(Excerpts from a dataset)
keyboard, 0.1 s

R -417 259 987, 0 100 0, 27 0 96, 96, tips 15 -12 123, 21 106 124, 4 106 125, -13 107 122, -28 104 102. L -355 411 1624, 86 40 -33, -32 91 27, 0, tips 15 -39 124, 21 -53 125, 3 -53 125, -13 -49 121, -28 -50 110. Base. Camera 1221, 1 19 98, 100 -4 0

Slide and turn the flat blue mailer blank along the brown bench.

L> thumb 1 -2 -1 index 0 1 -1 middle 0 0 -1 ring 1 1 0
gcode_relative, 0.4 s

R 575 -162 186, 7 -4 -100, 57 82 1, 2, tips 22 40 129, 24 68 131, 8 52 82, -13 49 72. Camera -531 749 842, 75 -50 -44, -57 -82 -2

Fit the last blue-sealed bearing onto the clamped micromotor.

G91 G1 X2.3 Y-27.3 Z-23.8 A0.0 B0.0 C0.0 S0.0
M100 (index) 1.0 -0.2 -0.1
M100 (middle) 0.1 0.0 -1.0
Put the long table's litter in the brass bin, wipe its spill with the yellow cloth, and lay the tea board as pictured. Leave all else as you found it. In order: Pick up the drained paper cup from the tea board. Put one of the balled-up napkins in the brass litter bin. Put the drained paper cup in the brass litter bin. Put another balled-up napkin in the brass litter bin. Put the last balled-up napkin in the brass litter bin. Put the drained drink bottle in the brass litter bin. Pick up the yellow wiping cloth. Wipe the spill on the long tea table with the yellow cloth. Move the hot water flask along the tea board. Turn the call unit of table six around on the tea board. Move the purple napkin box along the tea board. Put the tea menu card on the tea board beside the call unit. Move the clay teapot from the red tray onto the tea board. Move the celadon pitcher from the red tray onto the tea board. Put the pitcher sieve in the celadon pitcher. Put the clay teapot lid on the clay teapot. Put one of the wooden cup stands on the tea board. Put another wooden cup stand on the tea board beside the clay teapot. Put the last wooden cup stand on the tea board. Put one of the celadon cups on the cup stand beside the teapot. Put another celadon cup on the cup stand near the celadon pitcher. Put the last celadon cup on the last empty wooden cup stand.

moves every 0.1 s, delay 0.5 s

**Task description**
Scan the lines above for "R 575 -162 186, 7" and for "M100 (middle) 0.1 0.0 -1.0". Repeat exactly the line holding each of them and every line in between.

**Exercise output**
R 575 -162 186, 7 -4 -100, 57 82 1, 2, tips 22 40 129, 24 68 131, 8 52 82, -13 49 72. Camera -531 749 842, 75 -50 -44, -57 -82 -2

Fit the last blue-sealed bearing onto the clamped micromotor.

G91 G1 X2.3 Y-27.3 Z-23.8 A0.0 B0.0 C0.0 S0.0
M100 (index) 1.0 -0.2 -0.1
M100 (middle) 0.1 0.0 -1.0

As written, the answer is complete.